Continuous positive airway pressure
Continuous positive airway pressure reduced the number of transient ICP elevations with waveform abnormalities in all three patients. The increase in mean ICP in the two patients with iNPH could result from increased resistance to venous return caused by CPAP but could also be a general consequence of CPAP treatment. A case report has described a patient with iNPH who experienced worsening symptoms after starting CPAP treatment but saw improvement after a VP-shunt was inserted. Patients with iNPH have a higher frequency of retrograde jugular venous flow, possibly because of incompetent jugular valves, which may also contribute to the observed increase in ICP during CPAP treatment.33 To fully understand the impact of CPAP on ICP and venous pressure in patients, future studies should measure ICP and pressure in the venous system during CPAP treatment. Interestingly CPAP treatment in the patient with pediatric-onset hydrocephalus and a VP-shunt reduced the mean ICP (Supplementary Table 2), but the generalizability of this finding to other types of hydrocephalus and iNPH requires further study. If CPAP treatment increases ICP in patients with iNPH, it could potentially be harmful, making it essential to understand the effects of CPAP on ICP in this patient population. This study showed an increase in mean ICP in two patients with iNPH after CPAP treatment, raising concerns about the treatment's safety.
Transient ICP elevations
Transient ICP increases do not occur with regular intervals or duration. They have very different appearances and durations between patients and within patients, which speaks against a universal underlying and generating mechanism. This favors a role for sleep apnea in generating transient ICP elevations in a significant proportion of the observed ICP elevations, as apneas and hypopneas vary in duration, degree, and timing. However, several mechanisms are probably responsible for generating transient ICP elevations. When ICP is pathologically raised, physiological changes during REM sleep can play an essential role in generating transient ICP elevations (Fig. 5).

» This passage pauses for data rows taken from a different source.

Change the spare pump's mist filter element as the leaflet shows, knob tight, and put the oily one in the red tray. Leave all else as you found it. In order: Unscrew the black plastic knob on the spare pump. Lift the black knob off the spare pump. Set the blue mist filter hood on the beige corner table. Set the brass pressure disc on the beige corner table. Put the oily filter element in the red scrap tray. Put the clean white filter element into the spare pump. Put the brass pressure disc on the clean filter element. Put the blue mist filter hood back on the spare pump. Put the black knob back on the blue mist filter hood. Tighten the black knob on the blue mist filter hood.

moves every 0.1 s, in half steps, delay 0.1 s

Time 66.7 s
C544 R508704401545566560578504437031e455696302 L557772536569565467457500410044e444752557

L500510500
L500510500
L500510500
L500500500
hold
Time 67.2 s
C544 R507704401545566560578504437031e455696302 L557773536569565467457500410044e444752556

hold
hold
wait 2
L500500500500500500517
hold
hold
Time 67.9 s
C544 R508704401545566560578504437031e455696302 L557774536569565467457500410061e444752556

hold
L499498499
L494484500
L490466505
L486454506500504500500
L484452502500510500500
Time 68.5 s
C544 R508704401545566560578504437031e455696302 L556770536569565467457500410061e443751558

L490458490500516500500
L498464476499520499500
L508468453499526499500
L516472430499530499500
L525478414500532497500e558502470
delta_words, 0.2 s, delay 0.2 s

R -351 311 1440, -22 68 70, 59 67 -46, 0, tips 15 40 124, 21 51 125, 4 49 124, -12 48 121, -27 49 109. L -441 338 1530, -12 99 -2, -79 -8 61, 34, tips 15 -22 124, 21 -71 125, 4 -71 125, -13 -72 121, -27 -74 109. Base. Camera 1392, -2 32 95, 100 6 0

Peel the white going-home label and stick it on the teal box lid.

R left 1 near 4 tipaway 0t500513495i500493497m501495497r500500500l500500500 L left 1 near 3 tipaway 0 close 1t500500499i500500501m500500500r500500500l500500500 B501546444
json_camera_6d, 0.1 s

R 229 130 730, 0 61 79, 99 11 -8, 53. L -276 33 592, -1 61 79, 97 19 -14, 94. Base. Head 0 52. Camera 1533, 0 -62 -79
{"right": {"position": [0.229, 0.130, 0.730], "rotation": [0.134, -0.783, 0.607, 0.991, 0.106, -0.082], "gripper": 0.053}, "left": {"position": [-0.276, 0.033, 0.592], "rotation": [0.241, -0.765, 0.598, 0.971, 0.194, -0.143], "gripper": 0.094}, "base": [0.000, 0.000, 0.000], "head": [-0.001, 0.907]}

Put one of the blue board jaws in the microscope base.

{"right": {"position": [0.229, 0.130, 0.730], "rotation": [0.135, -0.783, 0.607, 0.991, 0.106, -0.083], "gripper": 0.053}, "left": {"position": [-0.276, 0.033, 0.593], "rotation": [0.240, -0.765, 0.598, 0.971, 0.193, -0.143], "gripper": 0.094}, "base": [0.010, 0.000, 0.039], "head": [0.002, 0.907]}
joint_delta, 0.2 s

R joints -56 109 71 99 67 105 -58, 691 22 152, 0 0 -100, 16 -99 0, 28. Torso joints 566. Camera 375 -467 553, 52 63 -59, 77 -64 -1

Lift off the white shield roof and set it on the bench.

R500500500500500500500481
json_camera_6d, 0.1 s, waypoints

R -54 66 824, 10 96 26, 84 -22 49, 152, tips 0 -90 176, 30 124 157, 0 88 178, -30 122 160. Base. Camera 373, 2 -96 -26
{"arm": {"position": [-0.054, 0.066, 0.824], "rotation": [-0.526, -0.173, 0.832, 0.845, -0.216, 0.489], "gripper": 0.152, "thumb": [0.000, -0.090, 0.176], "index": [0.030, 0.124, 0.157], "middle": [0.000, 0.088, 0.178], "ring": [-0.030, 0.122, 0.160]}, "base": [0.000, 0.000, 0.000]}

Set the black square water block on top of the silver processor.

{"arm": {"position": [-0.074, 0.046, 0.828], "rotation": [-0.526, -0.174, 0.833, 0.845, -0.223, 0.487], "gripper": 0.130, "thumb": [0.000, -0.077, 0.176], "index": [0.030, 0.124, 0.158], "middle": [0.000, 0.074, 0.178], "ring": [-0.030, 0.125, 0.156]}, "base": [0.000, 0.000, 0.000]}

Furthermore, changes in the venous system, whether intermittent or chronic, could have a previously underestimated role in patients with ICP disturbances, which should be investigated to clarify the role of possibly elevated venous pressure in different clinical conditions. It could also be relevant to question whether transient ICP elevations generated by sleep apnea could be involved in the well-known association of sleep apnea with stroke and cardiovascular disease.44 Additionally, it will be helpful to establish an animal model of sleep apnea with simultaneous ICP measurement to elucidate the mechanism of sleep apnea in generating transient ICP elevations.